Progress and engineering initiatives evaluation 

When you implement DORA metrics, elite teams and their engineering leaders can pinpoint useful key measurements. By analyzing engineering metrics, you can have a clear understanding of the return on investment (ROI). Moreover, you get to verify team performance and the impact of any company initiatives like network upgrades or infrastructure changes.

Improve dev experience with performance trends

As you may know, DORA metrics allow DevOps teams to spot any issues with CI/CD, code repos, staging, and quality checks tasks, or any other given software development process or tool. Now, if we just go back, changing failure rates along with lead time for changes can prove helpful. These offer your teams a road map of sorts to improve overall developer response time and help them resolve issues.

Take advantage of DORA metrics best practices

Let’s focus on why DORA metrics play a role in DevOps security. Well, that’s due to measurements that can be quantified and then further evaluated and applied to processes. It is like going through and checking your work for improvements with an ace up your sleeve to help you do it more precisely and efficiently to support your development teams.

You are most likely aware that these are the characteristics of complete DevOps and engineering teams:

  • high-quality changes
  • faster results
  • less frequent failures
  • reduced data recovery time

It’s important to locate areas for improvement, as well as spot processes that work and apply them to other relevant procedures or DevOps teams in order to drive your primary business objectives. 

Can backup and DR help with risk mitigation?

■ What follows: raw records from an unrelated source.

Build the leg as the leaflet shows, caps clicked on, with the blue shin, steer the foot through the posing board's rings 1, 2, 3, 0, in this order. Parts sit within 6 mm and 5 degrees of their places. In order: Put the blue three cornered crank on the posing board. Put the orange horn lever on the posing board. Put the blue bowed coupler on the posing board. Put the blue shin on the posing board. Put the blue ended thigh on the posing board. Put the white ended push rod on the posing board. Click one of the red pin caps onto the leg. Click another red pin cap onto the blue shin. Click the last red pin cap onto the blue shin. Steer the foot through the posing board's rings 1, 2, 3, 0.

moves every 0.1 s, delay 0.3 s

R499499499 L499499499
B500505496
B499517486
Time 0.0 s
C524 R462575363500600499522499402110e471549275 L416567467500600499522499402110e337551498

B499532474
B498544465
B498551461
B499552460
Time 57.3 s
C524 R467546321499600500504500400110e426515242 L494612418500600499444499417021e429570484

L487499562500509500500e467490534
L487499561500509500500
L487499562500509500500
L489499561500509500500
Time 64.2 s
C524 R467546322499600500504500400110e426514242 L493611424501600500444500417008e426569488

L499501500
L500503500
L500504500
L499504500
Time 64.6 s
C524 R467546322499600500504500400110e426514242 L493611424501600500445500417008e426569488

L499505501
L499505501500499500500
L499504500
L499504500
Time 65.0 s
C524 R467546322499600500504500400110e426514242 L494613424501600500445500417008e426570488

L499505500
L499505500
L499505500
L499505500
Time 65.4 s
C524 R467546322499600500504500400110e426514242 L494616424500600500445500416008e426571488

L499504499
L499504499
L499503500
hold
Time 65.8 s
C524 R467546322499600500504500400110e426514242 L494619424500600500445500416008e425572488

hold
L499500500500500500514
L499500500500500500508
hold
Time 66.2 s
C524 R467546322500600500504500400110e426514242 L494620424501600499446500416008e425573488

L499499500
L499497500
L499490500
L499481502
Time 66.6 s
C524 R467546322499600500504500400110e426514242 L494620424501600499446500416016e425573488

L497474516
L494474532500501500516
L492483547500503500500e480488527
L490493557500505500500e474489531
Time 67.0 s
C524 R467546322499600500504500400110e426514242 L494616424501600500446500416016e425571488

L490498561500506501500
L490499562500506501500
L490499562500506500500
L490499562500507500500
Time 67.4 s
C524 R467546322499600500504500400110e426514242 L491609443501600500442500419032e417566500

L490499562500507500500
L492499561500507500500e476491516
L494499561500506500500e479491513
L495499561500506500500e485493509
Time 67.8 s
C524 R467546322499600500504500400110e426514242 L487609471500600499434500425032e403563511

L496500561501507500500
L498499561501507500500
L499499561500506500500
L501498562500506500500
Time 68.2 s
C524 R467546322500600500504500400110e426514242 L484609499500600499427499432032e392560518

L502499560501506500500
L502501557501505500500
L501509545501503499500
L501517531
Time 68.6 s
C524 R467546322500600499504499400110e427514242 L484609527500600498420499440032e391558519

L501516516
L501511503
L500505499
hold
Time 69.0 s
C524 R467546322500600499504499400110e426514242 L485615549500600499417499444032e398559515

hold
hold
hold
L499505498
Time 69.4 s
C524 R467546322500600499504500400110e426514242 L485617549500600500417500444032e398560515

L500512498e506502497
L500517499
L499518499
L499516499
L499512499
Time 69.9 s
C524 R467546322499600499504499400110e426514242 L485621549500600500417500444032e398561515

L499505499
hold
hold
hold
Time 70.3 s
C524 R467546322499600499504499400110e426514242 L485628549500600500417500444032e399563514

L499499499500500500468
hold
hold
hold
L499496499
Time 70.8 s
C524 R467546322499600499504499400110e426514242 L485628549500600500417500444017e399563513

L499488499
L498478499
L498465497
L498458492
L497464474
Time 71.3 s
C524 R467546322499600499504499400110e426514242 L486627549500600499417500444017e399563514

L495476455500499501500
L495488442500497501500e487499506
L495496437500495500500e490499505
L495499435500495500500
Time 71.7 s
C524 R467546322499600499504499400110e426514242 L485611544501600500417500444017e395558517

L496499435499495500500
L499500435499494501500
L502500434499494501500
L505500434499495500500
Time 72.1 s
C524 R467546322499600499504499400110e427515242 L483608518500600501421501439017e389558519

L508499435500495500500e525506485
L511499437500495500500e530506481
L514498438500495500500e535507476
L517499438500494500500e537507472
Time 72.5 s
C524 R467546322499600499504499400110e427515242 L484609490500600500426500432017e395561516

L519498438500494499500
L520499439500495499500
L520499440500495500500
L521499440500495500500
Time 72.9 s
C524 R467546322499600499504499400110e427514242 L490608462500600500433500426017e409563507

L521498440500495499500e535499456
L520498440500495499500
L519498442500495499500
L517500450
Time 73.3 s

While there is never a single fix to a problem, backup, along with disaster recovery capabilities, covers a vast area of your cyberdefenses that benefits data protection. Especially, since we are talking about frequent and quality deployments, leading to a need for frequent backups. If these could be scheduled and automated in a flexible manner, that is time saved for your teams and a security boost, as this would eliminate the need for human intervention. Treat this as an integral aspect working in synchrony with DORA metrics.

Now, if you took care of aligning practices with DORA metrics, you take care of scheduling and automation, the next step is to guarantee appropriate restore and recovery options. A great idea would be to implement a solution with granular and point-in-time restore capabilities, as frequent deployments and changes could potentially require you to go back and restore files that turned out to be needed. This is where retention comes in, too; you want unlimited retention as you never know when you may need a piece of deleted code.

To further improve software delivery and implement DORA metrics you shall include proper AES encryption and keep your data protected both at rest and in-flight. Complete backup & DR solution will definitely provide comprehensive monitoring and alerting options as well as support your compliance efforts.

Conclusion

To sum up, the DevOps Research and Assessment (DORA) is a set of metrics to help organizations improve their DevOps processes. You can easily track team performance, progress, stability, delivery speed, and so on. However, there is one thing to keep in mind. These metrics are helpful, but you still need to implement proper security measures. So, your ability to recover from a security incident or any other issue is critical – make sure to introduce effective backup and disaster recovery procedures in order to apply these metrics properly. Implementing the DORA metrics can help you drive continuous improvement, facilitate proper lead time for changes, collect data regarding engineering performance, production change failure rate, and general operational performance, as well as improve the low-performing teams.